I am looking for a load balancer that will direct load based on the user.
For example, I have a REST API that supports 3 different document types and 10 servers, each document type can not take up more than 5 servers, or another option where each document type is given 3 servers each. I don't want to lose the requests, but instead, queue them if possible. I am pretty sure a load balancer like this already exists, but I can not find the name of it/an implementation. Or even better is there an AWS ELB that is already capable of handling this?
You can put a Web Application Firewall in front of an Application Load Balancer and then use a rule like this to block traffic over the specified 5 minute rule.
{
"Priority": 0,
"Action": {
"Count": {}
},
"VisibilityConfig": {
"SampledRequestsEnabled": true,
"CloudWatchMetricsEnabled": true,
"MetricName": { "Fn::Sub": "${Site}-Overall-Rate-Limit" }
},
"Name": { "Fn::Sub": "${Site}-Overall-Rate-Limit" },
"Statement": {
"RateBasedStatement": {
"Limit": { "Ref": "OverallRateLimit" },
"AggregateKeyType": "IP"
}
}
}
Note that WAF is not free. You pay for the ACL and for the rule evaluation.
Another option here is to use a CDN like cloudfront to offload the content delivery to your users. It's pretty much impossible to DOS a CDN like cloudfront. Whether this method is appropriate for you depends on whether your content is static and shared or dynamic and unique to clients.

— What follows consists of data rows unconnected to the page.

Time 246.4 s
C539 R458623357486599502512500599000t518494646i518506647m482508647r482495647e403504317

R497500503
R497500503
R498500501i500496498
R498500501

Having read your edits, I'll offer you another path. If your goal is to route different traffic to different servers, you can do that with ALB Listener Rules. https://docs.aws.amazon.com/elasticloadbalancing/latest/application/listener-update-rules.html
You would have to give the users a header to route them to the correct Target Group on the backend.
You could use sticky sessions to keep them on a specific server beyond that, but that can have its own implications.